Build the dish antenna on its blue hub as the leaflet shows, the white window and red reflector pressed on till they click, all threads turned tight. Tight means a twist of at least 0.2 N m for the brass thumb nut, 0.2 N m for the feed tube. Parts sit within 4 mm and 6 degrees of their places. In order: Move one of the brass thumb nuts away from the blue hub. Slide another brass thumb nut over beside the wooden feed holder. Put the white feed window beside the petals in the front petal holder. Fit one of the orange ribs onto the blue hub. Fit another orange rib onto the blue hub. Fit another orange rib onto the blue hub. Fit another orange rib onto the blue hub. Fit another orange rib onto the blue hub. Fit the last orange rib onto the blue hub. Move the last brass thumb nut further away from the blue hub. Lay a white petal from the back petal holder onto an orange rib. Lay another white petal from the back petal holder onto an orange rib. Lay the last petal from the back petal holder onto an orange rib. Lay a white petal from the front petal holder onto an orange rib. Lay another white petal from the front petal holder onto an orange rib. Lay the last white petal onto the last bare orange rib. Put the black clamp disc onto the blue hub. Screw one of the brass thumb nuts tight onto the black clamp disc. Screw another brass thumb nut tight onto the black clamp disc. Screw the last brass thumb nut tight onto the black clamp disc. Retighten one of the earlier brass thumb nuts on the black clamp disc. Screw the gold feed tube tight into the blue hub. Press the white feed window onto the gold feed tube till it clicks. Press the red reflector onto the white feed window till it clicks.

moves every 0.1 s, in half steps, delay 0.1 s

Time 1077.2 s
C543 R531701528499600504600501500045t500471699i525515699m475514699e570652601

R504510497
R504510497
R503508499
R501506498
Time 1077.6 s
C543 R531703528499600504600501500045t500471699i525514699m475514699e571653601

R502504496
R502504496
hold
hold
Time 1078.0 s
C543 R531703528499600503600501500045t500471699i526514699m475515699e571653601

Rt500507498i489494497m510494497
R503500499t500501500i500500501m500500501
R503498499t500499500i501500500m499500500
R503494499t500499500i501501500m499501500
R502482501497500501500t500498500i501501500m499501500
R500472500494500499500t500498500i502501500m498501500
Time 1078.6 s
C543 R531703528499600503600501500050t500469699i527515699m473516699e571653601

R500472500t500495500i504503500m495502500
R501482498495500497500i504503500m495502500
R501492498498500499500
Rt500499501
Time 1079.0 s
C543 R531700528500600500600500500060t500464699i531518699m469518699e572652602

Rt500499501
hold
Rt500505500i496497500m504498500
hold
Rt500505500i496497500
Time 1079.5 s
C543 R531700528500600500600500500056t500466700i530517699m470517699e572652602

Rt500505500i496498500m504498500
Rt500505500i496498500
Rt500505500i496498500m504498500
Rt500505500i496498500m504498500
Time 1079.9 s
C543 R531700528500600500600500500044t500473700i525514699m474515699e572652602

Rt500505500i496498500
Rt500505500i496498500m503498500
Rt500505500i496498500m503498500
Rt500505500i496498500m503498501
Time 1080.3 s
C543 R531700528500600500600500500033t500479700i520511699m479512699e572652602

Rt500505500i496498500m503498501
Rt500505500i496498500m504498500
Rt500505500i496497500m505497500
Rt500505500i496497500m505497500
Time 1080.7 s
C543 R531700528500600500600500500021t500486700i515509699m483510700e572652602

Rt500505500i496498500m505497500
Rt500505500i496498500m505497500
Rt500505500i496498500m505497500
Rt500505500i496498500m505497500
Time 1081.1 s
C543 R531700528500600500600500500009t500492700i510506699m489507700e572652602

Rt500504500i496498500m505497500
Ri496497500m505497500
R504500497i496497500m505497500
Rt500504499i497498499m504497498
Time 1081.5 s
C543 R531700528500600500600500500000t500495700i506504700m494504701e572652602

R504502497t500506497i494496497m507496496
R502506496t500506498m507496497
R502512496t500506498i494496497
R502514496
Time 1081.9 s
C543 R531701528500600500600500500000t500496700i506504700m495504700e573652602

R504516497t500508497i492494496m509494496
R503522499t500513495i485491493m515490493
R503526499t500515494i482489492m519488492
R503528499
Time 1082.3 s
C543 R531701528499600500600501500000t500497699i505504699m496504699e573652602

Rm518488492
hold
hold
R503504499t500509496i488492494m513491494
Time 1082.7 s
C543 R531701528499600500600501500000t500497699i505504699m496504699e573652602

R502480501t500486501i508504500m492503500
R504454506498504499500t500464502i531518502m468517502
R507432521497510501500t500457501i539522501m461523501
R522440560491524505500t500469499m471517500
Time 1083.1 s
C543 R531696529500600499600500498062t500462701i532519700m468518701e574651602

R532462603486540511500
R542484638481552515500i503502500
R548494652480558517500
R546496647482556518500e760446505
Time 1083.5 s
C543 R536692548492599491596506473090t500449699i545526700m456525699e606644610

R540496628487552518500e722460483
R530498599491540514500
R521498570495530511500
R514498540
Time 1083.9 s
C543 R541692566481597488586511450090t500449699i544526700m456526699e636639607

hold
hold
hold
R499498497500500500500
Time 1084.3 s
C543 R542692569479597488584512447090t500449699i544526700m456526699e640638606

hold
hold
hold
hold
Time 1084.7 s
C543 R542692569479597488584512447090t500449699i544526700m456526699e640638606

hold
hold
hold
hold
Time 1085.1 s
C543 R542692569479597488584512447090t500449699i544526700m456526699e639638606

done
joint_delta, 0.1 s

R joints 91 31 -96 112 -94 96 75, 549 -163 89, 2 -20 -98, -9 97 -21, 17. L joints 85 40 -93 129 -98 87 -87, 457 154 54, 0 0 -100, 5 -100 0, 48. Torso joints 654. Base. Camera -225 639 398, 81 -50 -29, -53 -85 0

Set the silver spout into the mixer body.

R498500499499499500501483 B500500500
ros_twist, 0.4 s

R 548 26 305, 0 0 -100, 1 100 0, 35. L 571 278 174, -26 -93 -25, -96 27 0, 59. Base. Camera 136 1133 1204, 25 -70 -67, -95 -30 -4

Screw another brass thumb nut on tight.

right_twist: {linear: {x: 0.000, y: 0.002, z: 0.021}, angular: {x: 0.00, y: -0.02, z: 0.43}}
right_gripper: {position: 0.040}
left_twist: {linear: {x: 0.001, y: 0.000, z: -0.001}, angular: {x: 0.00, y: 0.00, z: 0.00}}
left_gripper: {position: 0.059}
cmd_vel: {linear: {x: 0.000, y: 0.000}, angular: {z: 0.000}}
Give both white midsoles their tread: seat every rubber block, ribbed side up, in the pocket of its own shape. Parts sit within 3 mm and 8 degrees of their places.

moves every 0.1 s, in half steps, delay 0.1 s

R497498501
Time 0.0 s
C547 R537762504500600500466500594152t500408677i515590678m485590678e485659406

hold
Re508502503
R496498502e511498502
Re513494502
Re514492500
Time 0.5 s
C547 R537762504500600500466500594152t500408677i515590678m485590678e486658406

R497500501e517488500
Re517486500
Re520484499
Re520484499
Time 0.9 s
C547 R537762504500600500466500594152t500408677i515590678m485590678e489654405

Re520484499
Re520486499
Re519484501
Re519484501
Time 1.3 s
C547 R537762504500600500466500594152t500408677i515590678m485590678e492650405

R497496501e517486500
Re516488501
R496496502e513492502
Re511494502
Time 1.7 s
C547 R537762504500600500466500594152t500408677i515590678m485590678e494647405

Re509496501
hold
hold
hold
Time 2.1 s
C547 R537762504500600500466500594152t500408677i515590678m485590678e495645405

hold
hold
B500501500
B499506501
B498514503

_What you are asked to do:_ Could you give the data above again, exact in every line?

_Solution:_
Build the dish antenna on its blue hub as the leaflet shows, the white window and red reflector pressed on till they click, all threads turned tight. Tight means a twist of at least 0.2 N m for the brass thumb nut, 0.2 N m for the feed tube. Parts sit within 4 mm and 6 degrees of their places. In order: Move one of the brass thumb nuts away from the blue hub. Slide another brass thumb nut over beside the wooden feed holder. Put the white feed window beside the petals in the front petal holder. Fit one of the orange ribs onto the blue hub. Fit another orange rib onto the blue hub. Fit another orange rib onto the blue hub. Fit another orange rib onto the blue hub. Fit another orange rib onto the blue hub. Fit the last orange rib onto the blue hub. Move the last brass thumb nut further away from the blue hub. Lay a white petal from the back petal holder onto an orange rib. Lay another white petal from the back petal holder onto an orange rib. Lay the last petal from the back petal holder onto an orange rib. Lay a white petal from the front petal holder onto an orange rib. Lay another white petal from the front petal holder onto an orange rib. Lay the last white petal onto the last bare orange rib. Put the black clamp disc onto the blue hub. Screw one of the brass thumb nuts tight onto the black clamp disc. Screw another brass thumb nut tight onto the black clamp disc. Screw the last brass thumb nut tight onto the black clamp disc. Retighten one of the earlier brass thumb nuts on the black clamp disc. Screw the gold feed tube tight into the blue hub. Press the white feed window onto the gold feed tube till it clicks. Press the red reflector onto the white feed window till it clicks.

moves every 0.1 s, in half steps, delay 0.1 s

Time 1077.2 s
C543 R531701528499600504600501500045t500471699i525515699m475514699e570652601

R504510497
R504510497
R503508499
R501506498
Time 1077.6 s
C543 R531703528499600504600501500045t500471699i525514699m475514699e571653601

R502504496
R502504496
hold
hold
Time 1078.0 s
C543 R531703528499600503600501500045t500471699i526514699m475515699e571653601

Rt500507498i489494497m510494497
R503500499t500501500i500500501m500500501
R503498499t500499500i501500500m499500500
R503494499t500499500i501501500m499501500
R502482501497500501500t500498500i501501500m499501500
R500472500494500499500t500498500i502501500m498501500
Time 1078.6 s
C543 R531703528499600503600501500050t500469699i527515699m473516699e571653601

R500472500t500495500i504503500m495502500
R501482498495500497500i504503500m495502500
R501492498498500499500
Rt500499501
Time 1079.0 s
C543 R531700528500600500600500500060t500464699i531518699m469518699e572652602

Rt500499501
hold
Rt500505500i496497500m504498500
hold
Rt500505500i496497500
Time 1079.5 s
C543 R531700528500600500600500500056t500466700i530517699m470517699e572652602

Rt500505500i496498500m504498500
Rt500505500i496498500
Rt500505500i496498500m504498500
Rt500505500i496498500m504498500
Time 1079.9 s
C543 R531700528500600500600500500044t500473700i525514699m474515699e572652602

Rt500505500i496498500
Rt500505500i496498500m503498500
Rt500505500i496498500m503498500
Rt500505500i496498500m503498501
Time 1080.3 s
C543 R531700528500600500600500500033t500479700i520511699m479512699e572652602

Rt500505500i496498500m503498501
Rt500505500i496498500m504498500
Rt500505500i496497500m505497500
Rt500505500i496497500m505497500
Time 1080.7 s
C543 R531700528500600500600500500021t500486700i515509699m483510700e572652602

Rt500505500i496498500m505497500
Rt500505500i496498500m505497500
Rt500505500i496498500m505497500
Rt500505500i496498500m505497500
Time 1081.1 s
C543 R531700528500600500600500500009t500492700i510506699m489507700e572652602

Rt500504500i496498500m505497500
Ri496497500m505497500
R504500497i496497500m505497500
Rt500504499i497498499m504497498
Time 1081.5 s
C543 R531700528500600500600500500000t500495700i506504700m494504701e572652602

R504502497t500506497i494496497m507496496
R502506496t500506498m507496497
R502512496t500506498i494496497
R502514496
Time 1081.9 s
C543 R531701528500600500600500500000t500496700i506504700m495504700e573652602

R504516497t500508497i492494496m509494496
R503522499t500513495i485491493m515490493
R503526499t500515494i482489492m519488492
R503528499
Time 1082.3 s
C543 R531701528499600500600501500000t500497699i505504699m496504699e573652602

Rm518488492
hold
hold
R503504499t500509496i488492494m513491494
Time 1082.7 s
C543 R531701528499600500600501500000t500497699i505504699m496504699e573652602

R502480501t500486501i508504500m492503500
R504454506498504499500t500464502i531518502m468517502
R507432521497510501500t500457501i539522501m461523501
R522440560491524505500t500469499m471517500
Time 1083.1 s
C543 R531696529500600499600500498062t500462701i532519700m468518701e574651602

R532462603486540511500
R542484638481552515500i503502500
R548494652480558517500
R546496647482556518500e760446505
Time 1083.5 s
C543 R536692548492599491596506473090t500449699i545526700m456525699e606644610

R540496628487552518500e722460483
R530498599491540514500
R521498570495530511500
R514498540
Time 1083.9 s
C543 R541692566481597488586511450090t500449699i544526700m456526699e636639607

hold
hold
hold
R499498497500500500500
Time 1084.3 s
C543 R542692569479597488584512447090t500449699i544526700m456526699e640638606

hold
hold
hold
hold
Time 1084.7 s
C543 R542692569479597488584512447090t500449699i544526700m456526699e640638606

hold
hold
hold
hold
Time 1085.1 s
C543 R542692569479597488584512447090t500449699i544526700m456526699e639638606

done
joint_delta, 0.1 s

R joints 91 31 -96 112 -94 96 75, 549 -163 89, 2 -20 -98, -9 97 -21, 17. L joints 85 40 -93 129 -98 87 -87, 457 154 54, 0 0 -100, 5 -100 0, 48. Torso joints 654. Base. Camera -225 639 398, 81 -50 -29, -53 -85 0

Set the silver spout into the mixer body.

R498500499499499500501483 B500500500
ros_twist, 0.4 s

R 548 26 305, 0 0 -100, 1 100 0, 35. L 571 278 174, -26 -93 -25, -96 27 0, 59. Base. Camera 136 1133 1204, 25 -70 -67, -95 -30 -4

Screw another brass thumb nut on tight.

right_twist: {linear: {x: 0.000, y: 0.002, z: 0.021}, angular: {x: 0.00, y: -0.02, z: 0.43}}
right_gripper: {position: 0.040}
left_twist: {linear: {x: 0.001, y: 0.000, z: -0.001}, angular: {x: 0.00, y: 0.00, z: 0.00}}
left_gripper: {position: 0.059}
cmd_vel: {linear: {x: 0.000, y: 0.000}, angular: {z: 0.000}}
Give both white midsoles their tread: seat every rubber block, ribbed side up, in the pocket of its own shape. Parts sit within 3 mm and 8 degrees of their places.

moves every 0.1 s, in half steps, delay 0.1 s

R497498501
Time 0.0 s
C547 R537762504500600500466500594152t500408677i515590678m485590678e485659406

hold
Re508502503
R496498502e511498502
Re513494502
Re514492500
Time 0.5 s
C547 R537762504500600500466500594152t500408677i515590678m485590678e486658406

R497500501e517488500
Re517486500
Re520484499
Re520484499
Time 0.9 s
C547 R537762504500600500466500594152t500408677i515590678m485590678e489654405

Re520484499
Re520486499
Re519484501
Re519484501
Time 1.3 s
C547 R537762504500600500466500594152t500408677i515590678m485590678e492650405

R497496501e517486500
Re516488501
R496496502e513492502
Re511494502
Time 1.7 s
C547 R537762504500600500466500594152t500408677i515590678m485590678e494647405

Re509496501
hold
hold
hold
Time 2.1 s
C547 R537762504500600500466500594152t500408677i515590678m485590678e495645405

hold
hold
B500501500
B499506501
B498514503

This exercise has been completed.